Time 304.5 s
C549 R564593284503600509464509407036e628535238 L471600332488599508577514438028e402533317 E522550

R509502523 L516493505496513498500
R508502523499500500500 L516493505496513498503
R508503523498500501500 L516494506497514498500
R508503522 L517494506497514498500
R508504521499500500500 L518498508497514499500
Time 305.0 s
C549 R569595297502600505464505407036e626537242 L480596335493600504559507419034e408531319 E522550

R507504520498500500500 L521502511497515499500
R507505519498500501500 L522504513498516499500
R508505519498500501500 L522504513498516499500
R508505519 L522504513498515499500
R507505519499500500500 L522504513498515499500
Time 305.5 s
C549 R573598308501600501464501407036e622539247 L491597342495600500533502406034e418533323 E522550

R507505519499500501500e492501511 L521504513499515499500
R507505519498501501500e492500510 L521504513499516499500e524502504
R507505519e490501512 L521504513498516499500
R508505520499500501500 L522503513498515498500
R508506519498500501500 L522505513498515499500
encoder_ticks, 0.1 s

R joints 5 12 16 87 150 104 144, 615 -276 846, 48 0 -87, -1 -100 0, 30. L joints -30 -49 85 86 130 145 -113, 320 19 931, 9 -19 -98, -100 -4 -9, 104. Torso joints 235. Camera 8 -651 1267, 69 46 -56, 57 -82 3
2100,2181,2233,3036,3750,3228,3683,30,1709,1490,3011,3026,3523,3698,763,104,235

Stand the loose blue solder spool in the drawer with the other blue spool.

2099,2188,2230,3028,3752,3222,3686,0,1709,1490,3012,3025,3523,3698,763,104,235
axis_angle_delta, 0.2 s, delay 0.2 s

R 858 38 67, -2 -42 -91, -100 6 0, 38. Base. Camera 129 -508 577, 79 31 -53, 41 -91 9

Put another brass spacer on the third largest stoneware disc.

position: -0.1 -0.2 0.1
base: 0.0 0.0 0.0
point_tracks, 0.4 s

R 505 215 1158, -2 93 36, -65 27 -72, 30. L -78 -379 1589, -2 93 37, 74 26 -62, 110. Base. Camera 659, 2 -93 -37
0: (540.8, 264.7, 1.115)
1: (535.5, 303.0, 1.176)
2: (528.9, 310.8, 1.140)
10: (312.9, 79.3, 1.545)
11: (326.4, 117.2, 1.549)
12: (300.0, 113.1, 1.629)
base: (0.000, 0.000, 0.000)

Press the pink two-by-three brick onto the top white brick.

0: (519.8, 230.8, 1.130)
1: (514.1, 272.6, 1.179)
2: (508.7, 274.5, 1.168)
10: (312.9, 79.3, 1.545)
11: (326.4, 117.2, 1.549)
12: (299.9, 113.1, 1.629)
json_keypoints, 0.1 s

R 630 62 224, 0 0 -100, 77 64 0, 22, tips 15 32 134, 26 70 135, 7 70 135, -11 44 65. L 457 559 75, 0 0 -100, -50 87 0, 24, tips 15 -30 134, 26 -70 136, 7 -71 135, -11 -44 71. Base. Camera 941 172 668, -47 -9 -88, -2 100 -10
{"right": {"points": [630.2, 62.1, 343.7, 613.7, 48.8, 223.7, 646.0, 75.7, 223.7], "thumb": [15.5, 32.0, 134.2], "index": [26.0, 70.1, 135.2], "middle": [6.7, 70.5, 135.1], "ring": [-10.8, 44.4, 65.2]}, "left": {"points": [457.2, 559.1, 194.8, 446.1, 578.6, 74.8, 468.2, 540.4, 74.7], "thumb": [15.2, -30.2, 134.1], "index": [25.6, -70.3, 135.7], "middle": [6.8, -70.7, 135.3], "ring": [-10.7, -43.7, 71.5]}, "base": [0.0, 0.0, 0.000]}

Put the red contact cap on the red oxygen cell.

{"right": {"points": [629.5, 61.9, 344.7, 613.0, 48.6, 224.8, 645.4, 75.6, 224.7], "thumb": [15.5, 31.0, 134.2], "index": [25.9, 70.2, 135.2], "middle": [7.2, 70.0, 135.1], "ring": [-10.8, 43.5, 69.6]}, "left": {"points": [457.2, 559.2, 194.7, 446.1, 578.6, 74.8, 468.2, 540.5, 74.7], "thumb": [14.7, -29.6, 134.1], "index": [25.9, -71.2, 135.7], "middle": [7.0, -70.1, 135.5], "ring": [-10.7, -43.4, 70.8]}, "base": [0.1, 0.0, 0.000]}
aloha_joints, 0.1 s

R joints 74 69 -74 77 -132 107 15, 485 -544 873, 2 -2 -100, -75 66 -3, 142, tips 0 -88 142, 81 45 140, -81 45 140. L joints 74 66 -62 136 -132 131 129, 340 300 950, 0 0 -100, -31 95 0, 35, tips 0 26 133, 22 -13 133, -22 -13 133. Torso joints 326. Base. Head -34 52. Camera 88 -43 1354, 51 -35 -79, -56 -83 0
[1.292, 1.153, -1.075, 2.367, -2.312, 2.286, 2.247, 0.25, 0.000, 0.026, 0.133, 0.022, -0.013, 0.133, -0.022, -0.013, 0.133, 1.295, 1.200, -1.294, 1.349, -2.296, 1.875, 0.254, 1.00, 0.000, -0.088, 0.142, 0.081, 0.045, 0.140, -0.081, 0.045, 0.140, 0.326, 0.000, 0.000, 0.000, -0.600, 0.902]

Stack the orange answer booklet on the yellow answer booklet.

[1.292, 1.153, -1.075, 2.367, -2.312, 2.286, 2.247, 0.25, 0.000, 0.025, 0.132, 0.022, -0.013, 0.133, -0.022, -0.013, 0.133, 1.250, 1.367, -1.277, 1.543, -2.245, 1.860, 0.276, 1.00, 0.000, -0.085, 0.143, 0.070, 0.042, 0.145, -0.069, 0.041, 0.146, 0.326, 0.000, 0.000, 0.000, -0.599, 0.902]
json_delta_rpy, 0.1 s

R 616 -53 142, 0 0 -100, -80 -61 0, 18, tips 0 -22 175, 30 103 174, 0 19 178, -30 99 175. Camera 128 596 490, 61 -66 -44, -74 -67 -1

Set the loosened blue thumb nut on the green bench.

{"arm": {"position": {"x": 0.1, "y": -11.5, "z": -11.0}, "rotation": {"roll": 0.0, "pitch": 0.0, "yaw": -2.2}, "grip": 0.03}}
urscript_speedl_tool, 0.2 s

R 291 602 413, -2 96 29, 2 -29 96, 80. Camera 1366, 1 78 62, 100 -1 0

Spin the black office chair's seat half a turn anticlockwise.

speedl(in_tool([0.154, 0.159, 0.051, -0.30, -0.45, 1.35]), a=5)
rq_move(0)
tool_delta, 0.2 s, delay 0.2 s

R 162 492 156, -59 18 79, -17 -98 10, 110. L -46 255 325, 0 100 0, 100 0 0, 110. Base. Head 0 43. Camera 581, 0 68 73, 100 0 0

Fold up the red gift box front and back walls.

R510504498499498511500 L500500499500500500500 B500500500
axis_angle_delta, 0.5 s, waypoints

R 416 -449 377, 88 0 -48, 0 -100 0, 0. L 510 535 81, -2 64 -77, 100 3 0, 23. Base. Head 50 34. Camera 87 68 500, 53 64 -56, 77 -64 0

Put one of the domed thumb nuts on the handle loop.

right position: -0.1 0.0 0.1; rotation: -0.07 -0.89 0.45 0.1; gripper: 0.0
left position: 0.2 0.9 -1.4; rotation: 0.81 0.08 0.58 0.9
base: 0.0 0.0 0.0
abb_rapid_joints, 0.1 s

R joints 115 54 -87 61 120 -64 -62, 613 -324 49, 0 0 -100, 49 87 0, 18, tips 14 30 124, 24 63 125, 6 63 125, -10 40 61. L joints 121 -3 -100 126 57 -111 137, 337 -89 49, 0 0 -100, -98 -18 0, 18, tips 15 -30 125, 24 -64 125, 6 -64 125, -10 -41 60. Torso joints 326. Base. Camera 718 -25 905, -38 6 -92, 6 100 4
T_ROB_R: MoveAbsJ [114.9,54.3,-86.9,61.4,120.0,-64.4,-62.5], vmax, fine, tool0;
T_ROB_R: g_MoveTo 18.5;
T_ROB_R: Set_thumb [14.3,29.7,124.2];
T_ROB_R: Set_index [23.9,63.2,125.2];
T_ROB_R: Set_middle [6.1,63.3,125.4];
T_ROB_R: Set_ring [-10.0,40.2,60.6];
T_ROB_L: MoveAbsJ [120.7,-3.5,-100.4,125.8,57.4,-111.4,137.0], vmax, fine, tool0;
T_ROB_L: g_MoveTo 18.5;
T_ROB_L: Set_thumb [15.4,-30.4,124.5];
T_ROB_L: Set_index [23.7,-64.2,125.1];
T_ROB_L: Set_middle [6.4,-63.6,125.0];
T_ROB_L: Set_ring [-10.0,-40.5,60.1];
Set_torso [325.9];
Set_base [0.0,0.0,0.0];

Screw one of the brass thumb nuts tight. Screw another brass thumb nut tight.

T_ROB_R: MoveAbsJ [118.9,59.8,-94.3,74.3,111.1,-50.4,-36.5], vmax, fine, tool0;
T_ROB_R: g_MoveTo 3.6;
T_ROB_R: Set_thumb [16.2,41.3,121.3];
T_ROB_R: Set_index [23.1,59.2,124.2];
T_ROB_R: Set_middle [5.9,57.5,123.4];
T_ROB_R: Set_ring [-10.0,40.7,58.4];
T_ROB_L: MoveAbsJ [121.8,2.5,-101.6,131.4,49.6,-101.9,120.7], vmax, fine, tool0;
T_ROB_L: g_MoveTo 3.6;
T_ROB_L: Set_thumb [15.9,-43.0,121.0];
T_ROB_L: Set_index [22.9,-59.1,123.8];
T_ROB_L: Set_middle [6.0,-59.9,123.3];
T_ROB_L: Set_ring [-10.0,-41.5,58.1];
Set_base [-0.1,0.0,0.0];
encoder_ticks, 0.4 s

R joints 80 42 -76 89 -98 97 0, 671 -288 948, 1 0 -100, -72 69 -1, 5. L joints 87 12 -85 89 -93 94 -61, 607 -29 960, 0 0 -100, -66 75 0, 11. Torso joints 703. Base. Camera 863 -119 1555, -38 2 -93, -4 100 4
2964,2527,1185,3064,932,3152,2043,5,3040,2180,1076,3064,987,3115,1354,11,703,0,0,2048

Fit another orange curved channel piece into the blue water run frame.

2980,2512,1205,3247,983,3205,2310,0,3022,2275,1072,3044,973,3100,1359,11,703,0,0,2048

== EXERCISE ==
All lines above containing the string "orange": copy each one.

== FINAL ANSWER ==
Stack the orange answer booklet on the yellow answer booklet.
Fit another orange curved channel piece into the blue water run frame.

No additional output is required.